Around 2016, a Dutch manufacturing partner got Emisshield involved with a European project called Integrated Model-Guided Process Optimization of Steam Cracking Furnaces (IMPROOF), led by Ghent University in Belgium. The project aims to drastically improve energy efficiency in steam cracking furnaces and reduce their greenhouse gas and nitrogen oxide emissions by 25 percent. Emisshield’s selection led to a $9.1 million grant, authorized by the European Commission.

Steam cracking, which uses steam and a flash of extreme heat to break large, saturated hydrocarbons into smaller, more useful ones, is the chemical industry’s most energy-consuming process. The two coatings Emisshield developed for the project represent one of several solutions participants are proposing to modernize the process.

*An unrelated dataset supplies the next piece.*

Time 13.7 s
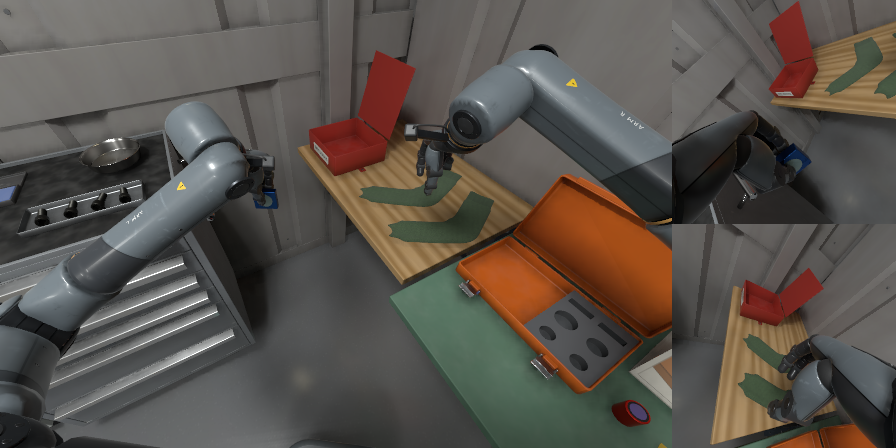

Applied to the radiant coils and furnace walls, the coatings are expected to reduce energy consumption and emissions by 15 percent or more.

They’re also expected to spread heat more evenly, reducing the hot spots that accelerate coking, a form of carbon buildup, which degrades heat-transfer efficiency. A steam cracking furnace typically has to shut down every 30 to 60 days for decoking. “During the decoking cycle, the unit is unproductive, causing undue degradation to the equipment,” says Jackovic. “It’s also a huge hindrance as far as how much it costs.”

IMPROOF plans to demonstrate its technology in 2020, and Jackovic says testing so far has met expectations and confirmed the company’s own marketing claims.

Meanwhile, the company continues to seek out new markets. GE and Siemens have taken out patents for using Emisshield coatings on jet engine turbines, which enables an engine to run hotter and achieve the performance of a larger model. And a major inefficiency in the power grid is energy lost from high-voltage power lines in the form of heat, says Olver, noting that the company experimented with coating one. “It reduced the temperature by 30 percent, which means it’s carrying 30 percent more power.” While it seems like an obvious improvement, he says, he foresees another battle to get an industry to change. After all, he’s still trying to break into the equally obvious solar concentrator business.

“I don’t think we’re done yet. We have ongoing R&D,” says Olver. “I’d say we’re about 30 to 40 percent into the final expansion of this technology.”